The House Budget Committee — which is led by House Budget Committee Chairman Paul Ryan (R-WI) — is holding a hearing today titled “The Broken Budget Process: Perspectives From Budget Experts.” The lead witness at the hearing is former Sen. Phil Gramm (R-TX).
For those who don’t remember, Gramm gained notoriety in 2008 when he, as an adviser to Sen. John McCain’s (R-AZ) presidential campaign, said America was only in a “mental recession.” “We have sort of become a nation of whiners,” he said. “You just hear this constant whining.”
That “mental recession,” of course, has cost 14 million Americans their jobs.
But Gramm has made far worse contributions to the nation’s economy. In 2000, he snuck the Commodity Futures Modernization Act into an unrelated, 11,000 page appropriations bill. That act ensured that the huge market in over-the-counter derivatives stayed unregulated, laying the groundwork for the 2008 financial crisis (and the implosions of AIG and Lehman Brothers). He then left Congress for a posh job with mega-bank UBS (where a rogue trader just lost more than $2 billion).
On budget-related matters, Gramm “lent his name and energy to passage of the first Reagan budget in 1981, whose sweeping tax cuts failed to prevent recession — and eventually required a long series of tax increases, beginning in 1982, to stanch the enormous deficits they created.” Gramm’s also believes that there should be no minimum wage and has derided the working poor by saying, “we’re the only nation in the world where all our poor people are fat.”
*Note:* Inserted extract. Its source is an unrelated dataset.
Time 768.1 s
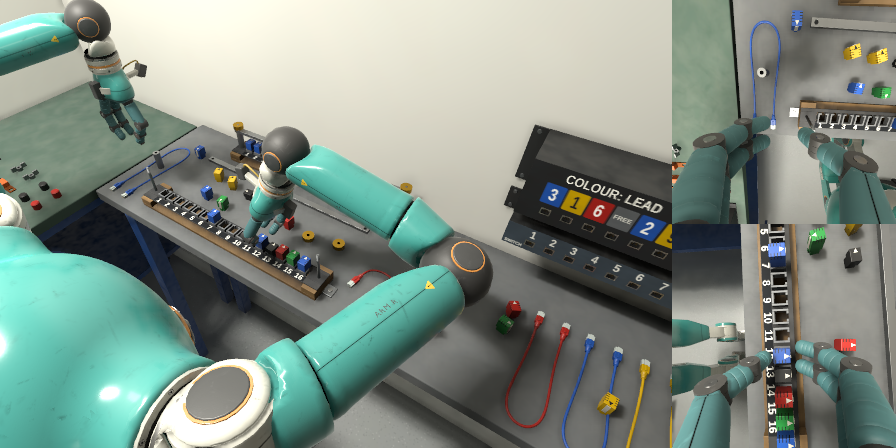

This is not the first time that the House GOP has sought Gramm’s input on budget matters. And with the nation facing a jobs crisis and a structural deficit that needs to be brought down over the next several years, sage budget advice would indeed be useful for Congress. Instead, the House GOP has turned to a man who played an outsized role in blowing up the federal deficit before he turned his efforts to blowing up the global economy.